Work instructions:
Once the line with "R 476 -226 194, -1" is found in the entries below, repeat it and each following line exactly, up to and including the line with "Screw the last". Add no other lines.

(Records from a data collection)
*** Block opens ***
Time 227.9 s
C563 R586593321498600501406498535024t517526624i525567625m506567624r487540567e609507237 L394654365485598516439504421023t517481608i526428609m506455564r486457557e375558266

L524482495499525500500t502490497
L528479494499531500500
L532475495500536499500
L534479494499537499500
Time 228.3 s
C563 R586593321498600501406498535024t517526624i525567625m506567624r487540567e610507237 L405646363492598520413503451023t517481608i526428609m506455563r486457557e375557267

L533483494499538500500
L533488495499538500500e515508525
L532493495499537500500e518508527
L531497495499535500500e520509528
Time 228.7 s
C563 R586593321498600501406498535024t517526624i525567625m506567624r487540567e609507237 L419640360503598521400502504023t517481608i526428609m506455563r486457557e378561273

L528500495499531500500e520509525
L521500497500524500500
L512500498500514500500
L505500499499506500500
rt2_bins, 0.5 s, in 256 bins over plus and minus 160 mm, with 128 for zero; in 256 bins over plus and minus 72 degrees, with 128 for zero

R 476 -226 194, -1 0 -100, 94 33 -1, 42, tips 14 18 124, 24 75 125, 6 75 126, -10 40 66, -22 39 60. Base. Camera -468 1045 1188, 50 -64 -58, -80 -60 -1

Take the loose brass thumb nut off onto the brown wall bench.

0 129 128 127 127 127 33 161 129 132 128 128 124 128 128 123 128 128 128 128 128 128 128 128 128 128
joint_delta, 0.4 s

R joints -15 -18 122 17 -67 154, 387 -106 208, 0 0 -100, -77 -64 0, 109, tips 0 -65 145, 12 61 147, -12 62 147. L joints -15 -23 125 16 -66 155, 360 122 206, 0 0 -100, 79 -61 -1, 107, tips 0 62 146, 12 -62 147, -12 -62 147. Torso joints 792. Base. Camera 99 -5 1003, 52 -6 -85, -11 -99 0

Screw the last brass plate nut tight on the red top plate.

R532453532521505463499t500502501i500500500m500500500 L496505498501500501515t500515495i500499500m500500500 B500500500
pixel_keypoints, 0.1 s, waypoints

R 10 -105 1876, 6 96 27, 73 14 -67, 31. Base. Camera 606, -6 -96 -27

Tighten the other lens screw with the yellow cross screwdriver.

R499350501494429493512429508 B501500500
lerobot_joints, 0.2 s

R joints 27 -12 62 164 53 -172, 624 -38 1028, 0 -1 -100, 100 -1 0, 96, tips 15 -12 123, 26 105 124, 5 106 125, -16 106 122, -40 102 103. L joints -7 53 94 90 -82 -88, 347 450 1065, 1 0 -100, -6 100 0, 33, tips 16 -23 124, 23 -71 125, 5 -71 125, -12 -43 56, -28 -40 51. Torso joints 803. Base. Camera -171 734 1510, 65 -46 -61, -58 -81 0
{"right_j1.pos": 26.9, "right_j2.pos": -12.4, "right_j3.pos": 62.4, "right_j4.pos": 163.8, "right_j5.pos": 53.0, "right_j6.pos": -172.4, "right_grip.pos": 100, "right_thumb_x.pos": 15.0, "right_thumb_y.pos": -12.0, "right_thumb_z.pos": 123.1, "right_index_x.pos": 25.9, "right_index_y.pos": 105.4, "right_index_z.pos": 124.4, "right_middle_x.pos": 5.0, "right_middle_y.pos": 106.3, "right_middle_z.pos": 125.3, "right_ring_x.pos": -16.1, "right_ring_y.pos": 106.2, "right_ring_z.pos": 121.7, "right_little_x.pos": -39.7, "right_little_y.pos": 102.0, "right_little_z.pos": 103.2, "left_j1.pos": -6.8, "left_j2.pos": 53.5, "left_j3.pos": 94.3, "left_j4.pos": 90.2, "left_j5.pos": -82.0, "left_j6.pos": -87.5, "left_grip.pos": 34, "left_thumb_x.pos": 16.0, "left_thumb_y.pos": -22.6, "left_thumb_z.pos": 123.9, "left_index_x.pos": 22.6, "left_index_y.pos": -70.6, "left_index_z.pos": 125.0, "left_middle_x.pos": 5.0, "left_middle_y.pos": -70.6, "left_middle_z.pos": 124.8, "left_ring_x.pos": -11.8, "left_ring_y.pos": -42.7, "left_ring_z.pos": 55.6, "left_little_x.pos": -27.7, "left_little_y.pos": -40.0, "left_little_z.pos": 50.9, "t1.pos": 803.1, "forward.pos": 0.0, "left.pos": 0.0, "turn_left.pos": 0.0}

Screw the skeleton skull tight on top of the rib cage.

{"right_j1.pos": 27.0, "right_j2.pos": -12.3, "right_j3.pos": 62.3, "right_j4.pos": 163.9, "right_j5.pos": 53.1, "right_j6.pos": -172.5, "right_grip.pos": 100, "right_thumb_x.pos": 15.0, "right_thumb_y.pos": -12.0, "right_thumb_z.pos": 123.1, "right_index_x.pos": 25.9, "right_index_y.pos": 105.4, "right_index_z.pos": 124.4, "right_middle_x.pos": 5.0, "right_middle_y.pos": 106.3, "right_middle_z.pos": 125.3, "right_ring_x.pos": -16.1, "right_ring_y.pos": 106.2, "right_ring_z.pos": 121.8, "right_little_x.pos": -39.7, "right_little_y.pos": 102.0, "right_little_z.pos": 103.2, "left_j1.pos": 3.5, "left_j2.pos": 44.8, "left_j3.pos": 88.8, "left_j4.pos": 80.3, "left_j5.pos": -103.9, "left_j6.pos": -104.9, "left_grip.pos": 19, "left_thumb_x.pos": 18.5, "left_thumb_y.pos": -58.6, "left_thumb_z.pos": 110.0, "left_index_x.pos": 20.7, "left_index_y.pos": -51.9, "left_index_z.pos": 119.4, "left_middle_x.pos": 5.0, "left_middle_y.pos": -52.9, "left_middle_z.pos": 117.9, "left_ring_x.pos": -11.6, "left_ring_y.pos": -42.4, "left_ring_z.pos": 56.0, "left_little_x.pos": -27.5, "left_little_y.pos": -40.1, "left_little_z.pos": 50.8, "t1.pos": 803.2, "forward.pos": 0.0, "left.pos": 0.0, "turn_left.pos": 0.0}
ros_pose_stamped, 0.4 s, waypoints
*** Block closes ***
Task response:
R 476 -226 194, -1 0 -100, 94 33 -1, 42, tips 14 18 124, 24 75 125, 6 75 126, -10 40 66, -22 39 60. Base. Camera -468 1045 1188, 50 -64 -58, -80 -60 -1

Take the loose brass thumb nut off onto the brown wall bench.

0 129 128 127 127 127 33 161 129 132 128 128 124 128 128 123 128 128 128 128 128 128 128 128 128 128
joint_delta, 0.4 s

R joints -15 -18 122 17 -67 154, 387 -106 208, 0 0 -100, -77 -64 0, 109, tips 0 -65 145, 12 61 147, -12 62 147. L joints -15 -23 125 16 -66 155, 360 122 206, 0 0 -100, 79 -61 -1, 107, tips 0 62 146, 12 -62 147, -12 -62 147. Torso joints 792. Base. Camera 99 -5 1003, 52 -6 -85, -11 -99 0

Screw the last brass plate nut tight on the red top plate.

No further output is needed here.